Many firms remove the valuable metals from the equipment and send the rest to landfills or incinerators. Cracking open these lifeless objects is akin to opening Pandora's box. Lead, mercury and cadmium leak out and because the plastic carcasses are made of toxic substances like brominated flame retardants and PVC, burning them pollutes the air.
Most of the time, tech trash meets its afterlife abroad.
Puckett said between 50 percent to 80 percent of electronics waste collected for recycling was shipped to China, India, Pakistan and other developing countries. A 2002 report by BAN and SVTC found high concentrations of lead in environmental samples from sites in and around e-waste facilities in Guiyu, China; New Delhi; and Karachi, Pakistan. In one water sample from a river near the digital-wasteland center Guiyu, lead concentrations came in 190 times higher than recommended drinking-water guidelines.
"The environmental liabilities outweigh the money they make on this stuff," Puckett said, likening the "recycling efforts" to sending people poison.
Not only are 75 percent of the computers unusable, workers aren't trained to dismantle the plastic hunks and little to no infrastructure exists to protect people or the environment in most of these countries, he said.
As many as 500 shipping containers filled with discarded computers enter the port of Lagos, Nigeria, primarily coming from North America, Europe and Japan, according to another BAN report, "The Digital Dump: Exporting Re-Use and Abuse to Africa." BAN was able to identify the origin of the equipment by institutional asset tags left on discarded parts as well as retrieve information from various hard drives.
"Consumers get value out of the gadgets, and then pass off all costs of contamination," Puckett said. He advocates finding a responsible recycler, which has signed a pledge to respect the environment by not sending hazardous waste to landfills or incinerators or abroad.
The auction Web site eBay has started the Rethink Initiative, a group of industry, governmental, environmental and nonprofit organizations that helps sellers find takers for their unwanted tech gadgets.
Silicon Valley Toxics Coalition has also launched the Computer TakeBack campaign to pressure manufacturers to take full responsibility for the life cycle of their products. Smith, the coalition's senior strategist, advocates changing the rules of the game. "Now you can sell an item and wash your hands of it while we advocate if you sell it, you must take it back," he said.

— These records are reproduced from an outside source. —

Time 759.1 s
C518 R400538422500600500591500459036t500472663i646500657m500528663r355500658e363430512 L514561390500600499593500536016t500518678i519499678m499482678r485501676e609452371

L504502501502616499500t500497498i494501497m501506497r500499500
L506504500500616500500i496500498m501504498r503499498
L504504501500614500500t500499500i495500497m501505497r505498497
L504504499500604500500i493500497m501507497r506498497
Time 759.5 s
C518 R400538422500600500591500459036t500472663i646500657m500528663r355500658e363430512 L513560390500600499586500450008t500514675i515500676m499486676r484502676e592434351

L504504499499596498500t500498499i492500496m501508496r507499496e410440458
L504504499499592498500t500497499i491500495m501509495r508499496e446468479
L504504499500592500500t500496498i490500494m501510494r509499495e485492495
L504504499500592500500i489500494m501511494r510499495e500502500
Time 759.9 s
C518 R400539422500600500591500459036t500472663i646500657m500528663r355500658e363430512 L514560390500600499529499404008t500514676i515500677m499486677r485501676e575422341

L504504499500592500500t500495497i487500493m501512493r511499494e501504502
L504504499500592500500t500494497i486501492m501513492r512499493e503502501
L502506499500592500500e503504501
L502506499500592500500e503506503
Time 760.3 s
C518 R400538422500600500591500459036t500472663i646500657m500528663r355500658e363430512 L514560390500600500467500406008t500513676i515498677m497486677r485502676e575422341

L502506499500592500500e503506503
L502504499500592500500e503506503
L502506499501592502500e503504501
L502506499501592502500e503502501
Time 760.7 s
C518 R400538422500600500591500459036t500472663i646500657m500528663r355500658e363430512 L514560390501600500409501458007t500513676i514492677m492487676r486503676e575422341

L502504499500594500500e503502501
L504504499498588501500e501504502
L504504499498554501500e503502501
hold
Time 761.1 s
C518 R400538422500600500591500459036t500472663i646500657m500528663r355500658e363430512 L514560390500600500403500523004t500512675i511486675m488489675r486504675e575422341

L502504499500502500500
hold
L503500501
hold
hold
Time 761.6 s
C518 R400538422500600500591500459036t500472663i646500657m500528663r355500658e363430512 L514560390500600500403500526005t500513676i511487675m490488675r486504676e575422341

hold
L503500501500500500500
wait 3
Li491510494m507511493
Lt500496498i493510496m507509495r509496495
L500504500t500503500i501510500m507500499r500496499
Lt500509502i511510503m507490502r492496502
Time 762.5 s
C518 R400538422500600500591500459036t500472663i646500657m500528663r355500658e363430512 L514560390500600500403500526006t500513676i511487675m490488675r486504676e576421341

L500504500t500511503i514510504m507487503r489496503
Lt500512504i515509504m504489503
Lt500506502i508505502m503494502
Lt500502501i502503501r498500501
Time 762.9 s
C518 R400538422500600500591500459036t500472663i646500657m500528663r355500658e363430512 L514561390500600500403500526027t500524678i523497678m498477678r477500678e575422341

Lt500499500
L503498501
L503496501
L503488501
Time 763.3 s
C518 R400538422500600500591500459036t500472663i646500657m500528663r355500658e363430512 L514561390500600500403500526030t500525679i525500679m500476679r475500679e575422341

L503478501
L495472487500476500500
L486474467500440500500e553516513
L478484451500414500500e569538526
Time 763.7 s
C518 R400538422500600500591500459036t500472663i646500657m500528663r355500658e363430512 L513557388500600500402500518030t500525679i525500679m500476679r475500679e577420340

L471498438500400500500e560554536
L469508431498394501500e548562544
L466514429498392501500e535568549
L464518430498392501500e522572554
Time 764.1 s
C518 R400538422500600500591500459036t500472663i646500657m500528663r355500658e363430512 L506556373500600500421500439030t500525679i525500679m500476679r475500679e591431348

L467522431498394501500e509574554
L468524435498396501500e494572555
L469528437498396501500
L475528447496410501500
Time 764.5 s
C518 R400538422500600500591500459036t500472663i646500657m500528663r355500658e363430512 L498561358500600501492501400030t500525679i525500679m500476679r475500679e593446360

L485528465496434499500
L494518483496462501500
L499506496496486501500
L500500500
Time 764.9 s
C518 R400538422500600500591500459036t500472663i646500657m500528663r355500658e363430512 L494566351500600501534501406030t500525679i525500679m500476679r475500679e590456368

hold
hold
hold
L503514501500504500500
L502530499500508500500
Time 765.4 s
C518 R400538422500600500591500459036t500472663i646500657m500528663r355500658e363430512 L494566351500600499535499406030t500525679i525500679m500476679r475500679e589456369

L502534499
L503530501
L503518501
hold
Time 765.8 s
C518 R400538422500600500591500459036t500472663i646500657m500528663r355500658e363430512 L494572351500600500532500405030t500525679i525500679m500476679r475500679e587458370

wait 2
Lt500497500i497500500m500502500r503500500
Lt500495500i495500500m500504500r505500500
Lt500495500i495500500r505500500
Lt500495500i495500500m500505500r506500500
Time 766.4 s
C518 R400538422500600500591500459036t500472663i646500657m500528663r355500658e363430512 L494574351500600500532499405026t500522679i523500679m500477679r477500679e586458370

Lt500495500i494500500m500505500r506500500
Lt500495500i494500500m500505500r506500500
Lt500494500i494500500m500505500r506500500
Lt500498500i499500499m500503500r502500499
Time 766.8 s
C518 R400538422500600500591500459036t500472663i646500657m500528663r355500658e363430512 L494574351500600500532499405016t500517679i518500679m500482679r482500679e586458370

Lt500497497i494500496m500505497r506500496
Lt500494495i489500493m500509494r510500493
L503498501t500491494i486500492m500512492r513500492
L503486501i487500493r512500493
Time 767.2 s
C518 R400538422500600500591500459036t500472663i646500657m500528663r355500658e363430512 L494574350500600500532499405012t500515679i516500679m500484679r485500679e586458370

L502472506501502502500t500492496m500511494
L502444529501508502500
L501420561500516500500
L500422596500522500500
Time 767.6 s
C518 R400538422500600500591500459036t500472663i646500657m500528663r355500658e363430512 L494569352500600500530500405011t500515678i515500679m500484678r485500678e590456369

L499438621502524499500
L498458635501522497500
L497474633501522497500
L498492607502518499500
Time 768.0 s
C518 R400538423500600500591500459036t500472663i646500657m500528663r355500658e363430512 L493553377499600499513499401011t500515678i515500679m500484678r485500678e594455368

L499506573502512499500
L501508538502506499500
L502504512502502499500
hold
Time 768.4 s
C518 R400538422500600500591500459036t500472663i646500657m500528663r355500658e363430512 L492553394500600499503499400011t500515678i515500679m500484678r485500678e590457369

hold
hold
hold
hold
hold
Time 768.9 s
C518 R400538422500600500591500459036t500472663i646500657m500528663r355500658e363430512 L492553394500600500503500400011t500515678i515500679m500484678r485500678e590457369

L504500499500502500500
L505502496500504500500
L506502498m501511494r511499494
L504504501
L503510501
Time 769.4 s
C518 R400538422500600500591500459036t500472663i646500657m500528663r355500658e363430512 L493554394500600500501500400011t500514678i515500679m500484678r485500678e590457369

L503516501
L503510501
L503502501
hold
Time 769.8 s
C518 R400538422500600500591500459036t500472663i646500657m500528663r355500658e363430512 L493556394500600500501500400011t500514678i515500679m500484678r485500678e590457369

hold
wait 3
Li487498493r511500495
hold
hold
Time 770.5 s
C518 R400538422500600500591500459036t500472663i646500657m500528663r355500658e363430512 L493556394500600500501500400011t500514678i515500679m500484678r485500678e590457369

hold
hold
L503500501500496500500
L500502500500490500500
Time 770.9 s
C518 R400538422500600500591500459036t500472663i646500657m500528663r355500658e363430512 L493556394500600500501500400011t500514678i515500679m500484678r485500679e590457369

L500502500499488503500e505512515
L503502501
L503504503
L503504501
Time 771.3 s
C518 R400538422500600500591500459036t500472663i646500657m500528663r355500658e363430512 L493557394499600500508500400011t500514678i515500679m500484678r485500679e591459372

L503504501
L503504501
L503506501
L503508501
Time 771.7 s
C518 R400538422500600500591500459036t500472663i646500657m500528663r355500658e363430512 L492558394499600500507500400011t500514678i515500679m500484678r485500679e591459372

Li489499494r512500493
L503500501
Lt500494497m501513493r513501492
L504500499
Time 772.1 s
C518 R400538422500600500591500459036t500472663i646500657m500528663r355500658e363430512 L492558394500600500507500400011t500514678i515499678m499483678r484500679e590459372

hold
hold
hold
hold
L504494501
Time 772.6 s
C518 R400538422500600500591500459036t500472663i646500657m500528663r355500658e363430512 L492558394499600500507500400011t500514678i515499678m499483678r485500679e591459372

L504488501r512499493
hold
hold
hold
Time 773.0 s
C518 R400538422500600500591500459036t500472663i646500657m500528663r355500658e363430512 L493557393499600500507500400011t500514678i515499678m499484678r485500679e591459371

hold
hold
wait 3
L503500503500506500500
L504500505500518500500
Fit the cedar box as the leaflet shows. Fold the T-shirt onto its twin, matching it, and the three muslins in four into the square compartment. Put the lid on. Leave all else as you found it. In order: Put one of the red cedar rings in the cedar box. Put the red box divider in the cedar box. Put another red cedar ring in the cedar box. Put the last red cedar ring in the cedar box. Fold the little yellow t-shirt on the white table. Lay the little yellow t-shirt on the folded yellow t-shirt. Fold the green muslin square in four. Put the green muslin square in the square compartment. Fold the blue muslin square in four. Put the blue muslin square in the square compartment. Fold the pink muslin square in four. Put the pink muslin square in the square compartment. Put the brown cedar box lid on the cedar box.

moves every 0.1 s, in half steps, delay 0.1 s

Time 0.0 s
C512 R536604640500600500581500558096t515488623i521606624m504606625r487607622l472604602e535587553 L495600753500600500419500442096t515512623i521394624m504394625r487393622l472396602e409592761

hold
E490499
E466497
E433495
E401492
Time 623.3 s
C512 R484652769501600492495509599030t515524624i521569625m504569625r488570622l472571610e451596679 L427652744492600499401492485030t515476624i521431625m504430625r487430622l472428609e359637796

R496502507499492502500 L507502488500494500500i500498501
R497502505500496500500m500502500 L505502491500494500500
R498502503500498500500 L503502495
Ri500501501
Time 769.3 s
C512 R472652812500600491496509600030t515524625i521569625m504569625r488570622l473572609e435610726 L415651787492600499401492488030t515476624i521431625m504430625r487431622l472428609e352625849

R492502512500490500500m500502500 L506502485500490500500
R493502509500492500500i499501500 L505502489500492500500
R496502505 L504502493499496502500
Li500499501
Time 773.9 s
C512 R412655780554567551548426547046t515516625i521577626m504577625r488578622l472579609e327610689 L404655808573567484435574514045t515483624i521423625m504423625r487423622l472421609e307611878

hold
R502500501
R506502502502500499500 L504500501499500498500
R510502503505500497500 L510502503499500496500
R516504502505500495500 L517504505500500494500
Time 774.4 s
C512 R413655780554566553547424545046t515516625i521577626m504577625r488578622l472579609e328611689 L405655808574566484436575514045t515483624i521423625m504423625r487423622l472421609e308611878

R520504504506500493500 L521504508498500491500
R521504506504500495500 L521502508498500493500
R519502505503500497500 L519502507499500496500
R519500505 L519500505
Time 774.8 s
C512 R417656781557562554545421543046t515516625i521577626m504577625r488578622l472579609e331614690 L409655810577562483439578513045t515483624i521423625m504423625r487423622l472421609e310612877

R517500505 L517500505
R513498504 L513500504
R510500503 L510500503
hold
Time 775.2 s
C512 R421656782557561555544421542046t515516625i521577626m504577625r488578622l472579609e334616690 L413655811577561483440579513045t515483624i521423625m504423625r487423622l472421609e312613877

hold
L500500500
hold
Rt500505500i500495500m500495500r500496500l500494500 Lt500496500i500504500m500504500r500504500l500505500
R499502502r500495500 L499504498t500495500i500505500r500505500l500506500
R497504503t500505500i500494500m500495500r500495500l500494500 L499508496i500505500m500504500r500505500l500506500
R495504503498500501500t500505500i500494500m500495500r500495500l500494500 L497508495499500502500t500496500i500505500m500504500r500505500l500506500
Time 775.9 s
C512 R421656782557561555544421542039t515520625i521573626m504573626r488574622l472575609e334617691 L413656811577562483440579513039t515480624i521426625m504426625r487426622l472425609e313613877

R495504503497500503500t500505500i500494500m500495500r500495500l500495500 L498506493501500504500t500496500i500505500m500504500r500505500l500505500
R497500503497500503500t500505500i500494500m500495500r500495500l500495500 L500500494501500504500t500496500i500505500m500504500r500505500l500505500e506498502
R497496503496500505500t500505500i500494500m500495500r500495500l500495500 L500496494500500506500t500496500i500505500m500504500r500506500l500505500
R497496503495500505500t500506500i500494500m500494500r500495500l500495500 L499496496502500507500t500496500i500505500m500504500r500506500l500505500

He hopes that putting the onus on the Sonys, Apples and Hewlett-Packards out there will force the electronics makers to embrace eco-friendly manufacturing with a longer shelf life. "The most strategic pressure point is the producer. They're the ones who design the products," Smith said.
Taylor at the Consumer Electronics Association said the industry had already begun innovating with "greener" designs like lead-free circuit boards and vegetable-based plastics.
Puckett doesn't buy it.
"Too often these 'green' computers are produced to say that they are doing something and the main lines of the industry are not being shifted to the green designs," he said. "Until we see a commitment from the entire company to phase out toxics, it's a suspect endeavor."
The Consumer Electronics Association prefers a system where consumers share the burden of e-waste along with manufacturers. The association prefers the upfront advance recycling fee ($5 to $10 on electronics) to underwrite collection and recycling programs. Such a program is already in place in California and a similar measure will likely pass in Oregon, according to the association.
All agree that a national solution with one unified system will be best so that people get in the habit of reusing and recycling their no longer shiny plastic gadgets.
Smith from the Silicon Valley Toxics Coalition wants to expand the list of responsible recyclers and set up a certification program with thorough inspections.
He also wants to stop the trend of rich nations exporting their garbage to poor countries.
"We want the United States as well as other developing countries to become self-sufficient with electronic waste rather than use the rest of the world as a dumping ground," he said.